You're qualified to. Are you qualified to determine whether a hemoglobin A1C of 7 is normal for you?
TANSTAAFL. I may not pay for it, but someone pays.
Yep. The insurance company pays - so that instead of paying for part of a heart transplant operation when your heart is 80% fat, they pay a few bucks for a cholesterol test now, and can tell you to change your diet if your LDL is over 200.
And if I pay someone to pay someone to pay the doc, is the system not just a little crazy for encouraging me to do it that way?
Why pay for fire insurance on your house? So few houses burn down that it's pretty much money thrown away, isn't it?
More of the same, really. The reason a doctor can look at the lab results for 2 minutes and know how you're feeling better than you know yourself is that he went to school for 10 years (and spent years of training in a hospital, and still goes to seminars and ... keeps up with things is what it is). You'd have to spend 3 hours going over the web, finding out how this affects that, and if it's bad if the other is that value and ...
I have high cholesterol (generated internally - it stays high if I'm on a pure vegetable diet) and gout. The best meds for those conditions are contraindicated together. The gout medication (don't get me started on what a ripoff it is to allow a company to do a meta-study on a generic and get the right to have it not be a generic any longer) interacts with any statin and can cause major problems. So either a heart attack or pain so bad that I lay in bed all night screaming?
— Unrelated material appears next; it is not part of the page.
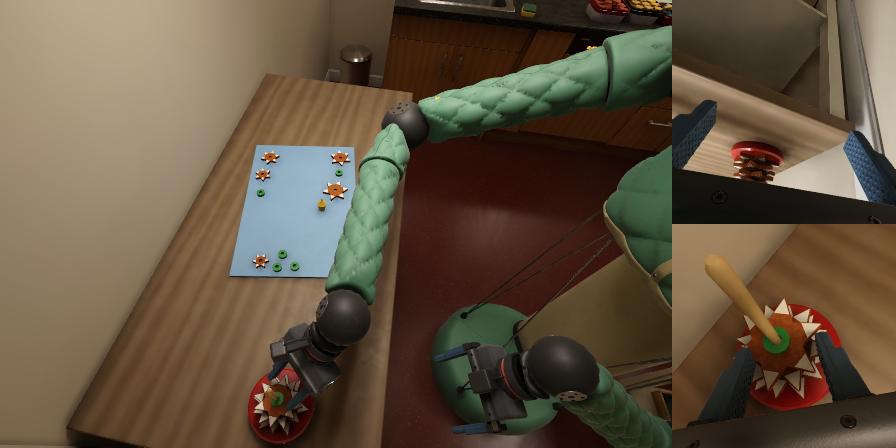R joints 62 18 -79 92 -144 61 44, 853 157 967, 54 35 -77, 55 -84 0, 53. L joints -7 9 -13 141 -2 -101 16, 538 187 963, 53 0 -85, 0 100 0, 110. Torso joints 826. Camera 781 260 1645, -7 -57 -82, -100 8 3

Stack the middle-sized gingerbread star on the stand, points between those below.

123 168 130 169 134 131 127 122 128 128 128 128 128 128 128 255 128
That guy who's so overpaid (my doctor at the time) researched the situation, including with some very good pharmacologists, and came up with a course of medication that continues, years later, to keep the gout just about non-existent, while I'm still on a statin.
When my spinal arthritis had me wondering if living was worth the effort any more (about 2 months ago), one of those overpaid doctors spent half an hour working with a pharmacist to find some way to relieve the pain. Opiates have only one effect on me - if I take them with water I get a bit of hydration. I could have taken codeine until it stopped my breathing, and I would have died, still in agony. Can't take most other meds that would have worked, for other reasons.
But - I don't know where she got this one - many people who get no effect from codeine and opiates (some kind of northern European genetic heritage) get great relief from a combination of a very mild pain killer (the kind that would slightly take the edge off a mild headache) and a very low dosage of Valium. Works like a shot of pure morphine for me.
Are there doctors not worth the paper their degree is printed on? Sure. Just ask anyone who uses the VA for medical care. But there are doctors who are worth all the money they can carry in a large truck. The one who sees something in your blood test when you're 35 that causes you to be above ground on your 36th birthday is one of those. And that's why the insurance company pays doctors what Cisco pays good programmers - because "change your diet and take this prescription" saves the insurance company hundreds of millions of dollars every year. (And it would save them more if more people DID what the doctor recommended.) And it keeps your rates lower too. If they had to pay millions more, you'd be paying hundreds or thousands more.
They're in the business for only ONE thing - to make a profit. And they have people they pay good salaries to, to figure out how to do that. So if they're paying for an annual physical you can be sure that your taking an annual physical is saving them money, statistically. And if it can't hurt your health, what's bad about it? They win, you win or break even.